What is Amyotrophic Lateral Sclerosis (ALS)?

Amyotrophic lateral sclerosis (ALS), also known as Lou Gehrig's disease, is a chronic, progressive neurodegenerative disorder. Its main characteristics include gradual muscle atrophy and weakness. The condition typically starts in one limb and progressively spreads to the opposite side, eventually affecting all skeletal muscles, including the respiratory and swallowing muscles.

The causes of ALS may be related to multiple factors, including genetic factors, bacterial infections, viral infections, immune system dysfunction, and exposure to toxins. For example, exposure to harmful substances such as pesticides or heavy metals, as well as head injuries, may trigger the disease.

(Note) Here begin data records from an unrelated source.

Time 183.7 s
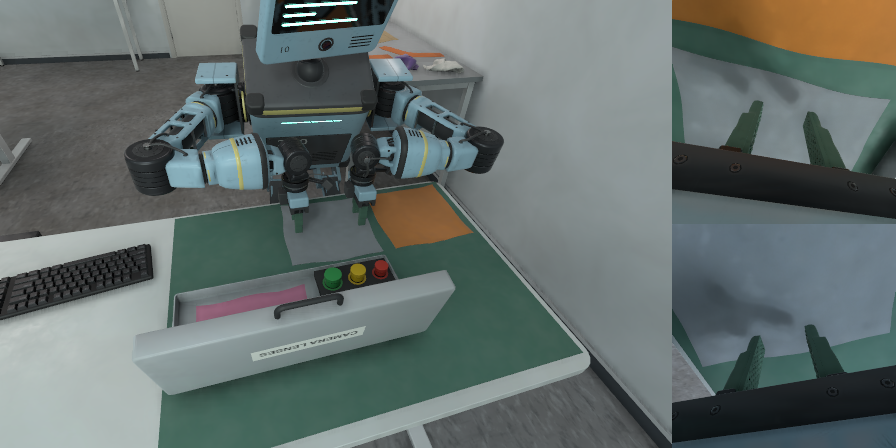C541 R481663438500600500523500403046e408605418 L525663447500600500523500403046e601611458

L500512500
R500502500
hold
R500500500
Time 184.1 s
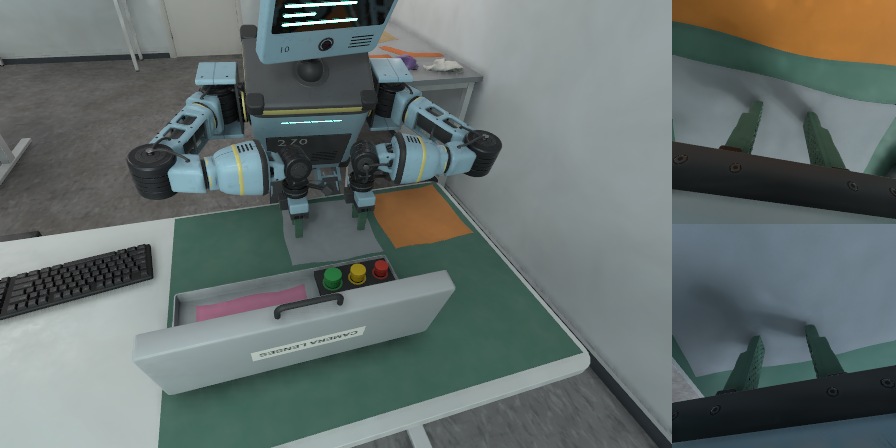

In the early stages, patients may experience symptoms such as clumsiness and impaired fine motor skills in the fingers. As the disease progresses, muscle atrophy worsens and spreads from the hands to the forearms, upper limbs, and shoulder girdle muscles, ultimately leading to limb weakness or even paralysis. As the condition advances, patients may develop bulbar palsy, presenting symptoms such as slurred speech and difficulty swallowing. In the later stages, patients may also exhibit signs of upper motor neuron damage in the brainstem, such as hyperactive jaw reflexes, along with abnormalities in urinary and respiratory function.